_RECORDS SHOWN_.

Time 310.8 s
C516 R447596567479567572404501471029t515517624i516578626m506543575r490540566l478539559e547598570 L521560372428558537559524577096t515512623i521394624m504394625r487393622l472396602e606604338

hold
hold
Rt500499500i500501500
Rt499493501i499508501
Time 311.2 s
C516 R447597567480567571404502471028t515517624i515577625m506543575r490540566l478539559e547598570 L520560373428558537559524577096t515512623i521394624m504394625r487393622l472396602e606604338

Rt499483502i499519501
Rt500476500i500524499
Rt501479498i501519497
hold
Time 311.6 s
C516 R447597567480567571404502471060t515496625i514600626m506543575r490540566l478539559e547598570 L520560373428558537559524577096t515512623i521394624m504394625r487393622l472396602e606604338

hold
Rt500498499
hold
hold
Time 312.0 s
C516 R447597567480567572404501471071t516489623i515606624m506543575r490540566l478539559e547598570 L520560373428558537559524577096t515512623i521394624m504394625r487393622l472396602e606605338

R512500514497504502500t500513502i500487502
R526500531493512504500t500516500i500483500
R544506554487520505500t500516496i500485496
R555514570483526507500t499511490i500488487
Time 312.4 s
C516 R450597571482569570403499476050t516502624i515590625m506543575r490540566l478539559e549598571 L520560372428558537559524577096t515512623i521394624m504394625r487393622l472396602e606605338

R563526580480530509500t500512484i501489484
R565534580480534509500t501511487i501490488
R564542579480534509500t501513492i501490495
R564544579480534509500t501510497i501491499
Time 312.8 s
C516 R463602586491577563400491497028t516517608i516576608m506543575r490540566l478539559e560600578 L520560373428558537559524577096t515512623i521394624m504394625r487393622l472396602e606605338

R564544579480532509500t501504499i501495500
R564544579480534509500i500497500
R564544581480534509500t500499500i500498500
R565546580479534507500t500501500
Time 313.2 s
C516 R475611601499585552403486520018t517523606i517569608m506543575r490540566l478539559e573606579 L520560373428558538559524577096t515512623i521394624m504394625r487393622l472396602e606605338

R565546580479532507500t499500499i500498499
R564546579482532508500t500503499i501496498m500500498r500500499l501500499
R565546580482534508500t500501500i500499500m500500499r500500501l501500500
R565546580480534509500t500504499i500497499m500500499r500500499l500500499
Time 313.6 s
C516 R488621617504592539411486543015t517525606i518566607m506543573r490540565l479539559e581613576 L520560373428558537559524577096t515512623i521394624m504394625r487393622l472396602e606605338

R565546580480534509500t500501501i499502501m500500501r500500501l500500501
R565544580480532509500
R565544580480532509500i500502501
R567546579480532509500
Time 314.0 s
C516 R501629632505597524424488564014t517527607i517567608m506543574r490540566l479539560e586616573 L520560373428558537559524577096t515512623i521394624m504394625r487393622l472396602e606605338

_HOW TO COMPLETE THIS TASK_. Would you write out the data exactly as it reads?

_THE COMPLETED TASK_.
Time 310.8 s
C516 R447596567479567572404501471029t515517624i516578626m506543575r490540566l478539559e547598570 L521560372428558537559524577096t515512623i521394624m504394625r487393622l472396602e606604338

hold
hold
Rt500499500i500501500
Rt499493501i499508501
Time 311.2 s
C516 R447597567480567571404502471028t515517624i515577625m506543575r490540566l478539559e547598570 L520560373428558537559524577096t515512623i521394624m504394625r487393622l472396602e606604338

Rt499483502i499519501
Rt500476500i500524499
Rt501479498i501519497
hold
Time 311.6 s
C516 R447597567480567571404502471060t515496625i514600626m506543575r490540566l478539559e547598570 L520560373428558537559524577096t515512623i521394624m504394625r487393622l472396602e606604338

hold
Rt500498499
hold
hold
Time 312.0 s
C516 R447597567480567572404501471071t516489623i515606624m506543575r490540566l478539559e547598570 L520560373428558537559524577096t515512623i521394624m504394625r487393622l472396602e606605338

R512500514497504502500t500513502i500487502
R526500531493512504500t500516500i500483500
R544506554487520505500t500516496i500485496
R555514570483526507500t499511490i500488487
Time 312.4 s
C516 R450597571482569570403499476050t516502624i515590625m506543575r490540566l478539559e549598571 L520560372428558537559524577096t515512623i521394624m504394625r487393622l472396602e606605338

R563526580480530509500t500512484i501489484
R565534580480534509500t501511487i501490488
R564542579480534509500t501513492i501490495
R564544579480534509500t501510497i501491499
Time 312.8 s
C516 R463602586491577563400491497028t516517608i516576608m506543575r490540566l478539559e560600578 L520560373428558537559524577096t515512623i521394624m504394625r487393622l472396602e606605338

R564544579480532509500t501504499i501495500
R564544579480534509500i500497500
R564544581480534509500t500499500i500498500
R565546580479534507500t500501500
Time 313.2 s
C516 R475611601499585552403486520018t517523606i517569608m506543575r490540566l478539559e573606579 L520560373428558538559524577096t515512623i521394624m504394625r487393622l472396602e606605338

R565546580479532507500t499500499i500498499
R564546579482532508500t500503499i501496498m500500498r500500499l501500499
R565546580482534508500t500501500i500499500m500500499r500500501l501500500
R565546580480534509500t500504499i500497499m500500499r500500499l500500499
Time 313.6 s
C516 R488621617504592539411486543015t517525606i518566607m506543573r490540565l479539559e581613576 L520560373428558537559524577096t515512623i521394624m504394625r487393622l472396602e606605338

R565546580480534509500t500501501i499502501m500500501r500500501l500500501
R565544580480532509500
R565544580480532509500i500502501
R567546579480532509500
Time 314.0 s
C516 R501629632505597524424488564014t517527607i517567608m506543574r490540566l479539560e586616573 L520560373428558537559524577096t515512623i521394624m504394625r487393622l472396602e606605338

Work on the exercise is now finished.